6. Finally put the chopped fennel in the pan, together with a dipper full of the water in which has cooked. Mix well and place on top of the fennel the remaining sardines that should all be in one-pieces.

7. Let cook the sauce with a lit for about 10-15 minutes on a low heat. (Picture below)

8. In the meantime cook the pasta (bucatini or ziti) in the remaining fennel water as usual and drain it. If the water is not enough for all the pasta add some more water but remember to check the pasta on salt before draining it.
9. While pasta is cooking, in a small frying pan on a medium heat prepare the breadcrumbs with a drizzle of olive oil and stir the two ingredients until they become homogeneous and kind of dark brown in color (but not burnt).


10. Now you can either place it on a serving dish covering it with all the condiment and sprinkle the breadcrumbs on top and eat it as it is or doing the same process but placing it on a oven tray and bake it for about 10 minutes at a temperature of 200° C. Serve hot.
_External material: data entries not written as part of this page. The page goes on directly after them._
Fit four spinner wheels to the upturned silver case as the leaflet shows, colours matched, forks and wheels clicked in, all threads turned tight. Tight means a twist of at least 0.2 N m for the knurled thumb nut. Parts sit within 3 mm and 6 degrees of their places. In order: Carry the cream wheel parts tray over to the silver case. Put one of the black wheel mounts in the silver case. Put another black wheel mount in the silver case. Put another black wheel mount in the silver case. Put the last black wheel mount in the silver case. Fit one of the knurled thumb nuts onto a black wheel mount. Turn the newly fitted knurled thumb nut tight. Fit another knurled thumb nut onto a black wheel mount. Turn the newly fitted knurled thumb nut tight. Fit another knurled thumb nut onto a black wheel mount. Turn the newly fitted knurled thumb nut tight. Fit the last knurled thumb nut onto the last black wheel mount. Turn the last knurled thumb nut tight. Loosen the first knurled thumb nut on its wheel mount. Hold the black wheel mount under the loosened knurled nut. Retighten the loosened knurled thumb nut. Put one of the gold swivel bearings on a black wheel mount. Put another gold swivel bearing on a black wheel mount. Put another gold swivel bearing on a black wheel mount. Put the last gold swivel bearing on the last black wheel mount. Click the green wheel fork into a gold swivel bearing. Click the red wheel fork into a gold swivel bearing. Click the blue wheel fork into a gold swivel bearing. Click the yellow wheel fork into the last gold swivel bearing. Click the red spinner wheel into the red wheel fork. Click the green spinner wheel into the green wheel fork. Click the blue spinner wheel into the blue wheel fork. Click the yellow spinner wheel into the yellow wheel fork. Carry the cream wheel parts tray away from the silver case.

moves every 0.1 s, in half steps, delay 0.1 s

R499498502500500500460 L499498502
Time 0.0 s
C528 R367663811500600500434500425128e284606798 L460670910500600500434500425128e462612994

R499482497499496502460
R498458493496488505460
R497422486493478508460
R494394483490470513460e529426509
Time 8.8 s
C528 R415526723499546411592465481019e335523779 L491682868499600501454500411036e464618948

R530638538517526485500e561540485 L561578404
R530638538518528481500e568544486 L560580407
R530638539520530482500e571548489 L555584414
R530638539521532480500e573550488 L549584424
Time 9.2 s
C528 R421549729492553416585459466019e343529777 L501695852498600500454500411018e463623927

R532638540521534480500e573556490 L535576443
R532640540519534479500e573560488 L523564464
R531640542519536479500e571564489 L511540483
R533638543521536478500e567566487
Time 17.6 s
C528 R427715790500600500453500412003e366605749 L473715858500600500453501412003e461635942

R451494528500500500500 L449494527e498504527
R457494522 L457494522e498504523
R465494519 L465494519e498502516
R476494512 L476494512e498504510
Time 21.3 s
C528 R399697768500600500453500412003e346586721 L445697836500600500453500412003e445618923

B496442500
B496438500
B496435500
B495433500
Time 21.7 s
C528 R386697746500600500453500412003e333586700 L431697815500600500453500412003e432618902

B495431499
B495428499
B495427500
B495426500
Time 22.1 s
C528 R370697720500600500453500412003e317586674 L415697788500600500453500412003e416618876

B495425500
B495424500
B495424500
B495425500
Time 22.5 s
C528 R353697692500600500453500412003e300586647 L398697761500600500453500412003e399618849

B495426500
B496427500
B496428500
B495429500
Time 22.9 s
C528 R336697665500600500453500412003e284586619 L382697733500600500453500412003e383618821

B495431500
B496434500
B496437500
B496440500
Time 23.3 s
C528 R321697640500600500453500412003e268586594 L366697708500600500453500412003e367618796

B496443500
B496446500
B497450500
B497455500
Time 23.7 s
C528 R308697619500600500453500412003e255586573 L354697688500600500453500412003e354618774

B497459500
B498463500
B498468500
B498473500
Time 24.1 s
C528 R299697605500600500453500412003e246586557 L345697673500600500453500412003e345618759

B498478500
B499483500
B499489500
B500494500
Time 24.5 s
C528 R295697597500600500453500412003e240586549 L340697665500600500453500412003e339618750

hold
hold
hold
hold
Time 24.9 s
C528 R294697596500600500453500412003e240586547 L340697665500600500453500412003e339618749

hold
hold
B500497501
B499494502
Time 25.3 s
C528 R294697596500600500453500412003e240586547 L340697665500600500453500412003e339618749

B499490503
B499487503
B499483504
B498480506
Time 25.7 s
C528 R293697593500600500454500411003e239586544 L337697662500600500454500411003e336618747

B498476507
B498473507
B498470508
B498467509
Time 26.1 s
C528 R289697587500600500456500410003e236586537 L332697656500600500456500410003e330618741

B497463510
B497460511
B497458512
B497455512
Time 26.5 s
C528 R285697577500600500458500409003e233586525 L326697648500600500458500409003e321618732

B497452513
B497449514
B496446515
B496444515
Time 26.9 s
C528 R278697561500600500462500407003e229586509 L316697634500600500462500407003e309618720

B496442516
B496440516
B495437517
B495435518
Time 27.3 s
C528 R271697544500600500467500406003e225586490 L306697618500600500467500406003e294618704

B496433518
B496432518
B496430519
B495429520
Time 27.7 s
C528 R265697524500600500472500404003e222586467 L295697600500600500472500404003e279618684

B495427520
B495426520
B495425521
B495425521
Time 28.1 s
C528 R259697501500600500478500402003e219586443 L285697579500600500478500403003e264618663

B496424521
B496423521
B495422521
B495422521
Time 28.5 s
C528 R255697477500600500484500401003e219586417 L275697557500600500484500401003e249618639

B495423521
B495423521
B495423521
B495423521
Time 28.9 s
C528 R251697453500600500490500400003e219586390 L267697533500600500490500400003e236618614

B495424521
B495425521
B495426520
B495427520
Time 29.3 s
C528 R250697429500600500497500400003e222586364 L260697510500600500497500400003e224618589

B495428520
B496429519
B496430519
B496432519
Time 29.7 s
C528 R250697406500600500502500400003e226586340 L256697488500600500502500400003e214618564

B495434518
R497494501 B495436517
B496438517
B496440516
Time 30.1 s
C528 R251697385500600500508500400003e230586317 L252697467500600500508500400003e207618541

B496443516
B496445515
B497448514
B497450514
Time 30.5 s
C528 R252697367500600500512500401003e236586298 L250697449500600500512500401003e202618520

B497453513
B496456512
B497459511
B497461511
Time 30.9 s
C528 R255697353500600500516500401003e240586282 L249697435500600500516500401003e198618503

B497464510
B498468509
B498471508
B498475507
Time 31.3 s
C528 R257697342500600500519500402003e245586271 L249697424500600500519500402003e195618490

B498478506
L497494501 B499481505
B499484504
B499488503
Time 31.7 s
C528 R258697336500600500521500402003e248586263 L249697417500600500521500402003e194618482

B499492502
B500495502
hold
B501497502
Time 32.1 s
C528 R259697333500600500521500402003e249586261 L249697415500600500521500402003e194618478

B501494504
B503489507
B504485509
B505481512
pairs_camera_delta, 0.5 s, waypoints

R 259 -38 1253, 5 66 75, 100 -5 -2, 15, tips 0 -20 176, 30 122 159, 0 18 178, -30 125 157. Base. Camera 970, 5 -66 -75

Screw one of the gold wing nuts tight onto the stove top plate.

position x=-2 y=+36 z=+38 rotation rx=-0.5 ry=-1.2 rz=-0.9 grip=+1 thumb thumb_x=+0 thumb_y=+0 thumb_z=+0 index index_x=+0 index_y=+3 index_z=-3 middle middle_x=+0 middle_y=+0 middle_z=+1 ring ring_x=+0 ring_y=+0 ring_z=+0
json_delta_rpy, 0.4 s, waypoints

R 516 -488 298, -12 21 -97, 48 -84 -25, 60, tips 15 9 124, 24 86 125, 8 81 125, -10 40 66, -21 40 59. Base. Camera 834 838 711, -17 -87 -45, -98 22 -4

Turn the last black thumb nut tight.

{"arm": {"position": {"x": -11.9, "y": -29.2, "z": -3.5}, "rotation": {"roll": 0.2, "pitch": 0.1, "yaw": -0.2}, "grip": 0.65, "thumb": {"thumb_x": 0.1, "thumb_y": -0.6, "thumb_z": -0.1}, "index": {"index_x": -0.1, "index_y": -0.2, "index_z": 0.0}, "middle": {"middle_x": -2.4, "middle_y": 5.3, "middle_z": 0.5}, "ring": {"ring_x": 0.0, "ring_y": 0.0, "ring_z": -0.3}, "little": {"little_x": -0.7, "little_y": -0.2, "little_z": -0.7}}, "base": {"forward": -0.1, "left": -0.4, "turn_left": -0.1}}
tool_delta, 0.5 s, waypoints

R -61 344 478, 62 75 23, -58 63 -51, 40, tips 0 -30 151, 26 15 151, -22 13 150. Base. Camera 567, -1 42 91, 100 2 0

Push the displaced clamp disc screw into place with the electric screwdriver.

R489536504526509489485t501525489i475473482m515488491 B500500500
Close your eyes for a second and enjoy the great Sicilian taste, the earth and the sea forever bond!


  1. PinkAcorn ha detto:

    I've always wanted to know how to cook this recipe. My Dad is Sicilian and loves fennel, but living in the USA we don't find wild fennel. Sultanas, what is the equivalent in USA? When I Googled sultanas it says they are white grapes, but yours are darker…does the color make a difference in the flavor? Now I just have to calculate grains in to ???

  2. Georgia C. ha detto:

    Sultanas are like raisins but a bit sweeter, we distinguish in these two types, but in the end they are quite similar.
    Gr = Grams or grammes

  3. Anonymous ha detto:

    This is a tradition on St Joseph's Day, March 19th

  4. Georgia C. ha detto:

    Sfinci are traditional of St. Joseph's Day, no doubt about it. It's true that Pasta con le sarde was made that day as well, but many many years ago; nowadays things are changed. Many Sicilians do not know that and do not cook it for Saint Joseph, also because it's a working day. We do prepare it for special occasions in general!!!

  5. PinkAcorn ha detto:

    I meant to say the conversion from grams to, teaspoons to cups.

  6. Georgia C. ha detto:

    @PinkAcorn: Well I totally understand, I have many books of recipes in English and I always have to look for the correct conversion, in anycase the web is full of websites that can help you!

  7. Anonymous ha detto:

    There is a commercial product called: CUOCO 'seasoning for macaroni with sardines' that we always use. We like this with a tomato sauce—your own (not chunky) but a meatless good flavored one without much basil or oregano that can take away the wonderful sardine/fennel taste. Here in the Buffalo, NY area we can buy a 14 1/2 oz. can for less than $4.00. These ingredients and maybe some canned but rinsed sardines makes a wonderful sauce. Top macaroni—buccatini or some long type of macaroni with this sauce and then some toasted breadcrumbs makes a great meal. We eat this periodically through the year and not only for St; Joseph's Day. When we visited family in Sicily we tasted it freshly made with all regional ingredients. buono

  8. Ruth ha detto:

    No place in so cal that I know of, sells fresh sardines.

  9. Jan Ward ha detto:

    For reference: In general use 1 lb pasta for 400g, 1/2 lb for 250 g, 30 grams=1 fl oz or 1 tbl, 10 g=1 teaspoon. The nuts will be more than a tablespoon to an oz, as will the raisins (I usually use dried currants rather than american raisins). Canned sardines (boneless in Olive oil) work well if you can't find fresh – fresh usually always available in Oriental fish markets.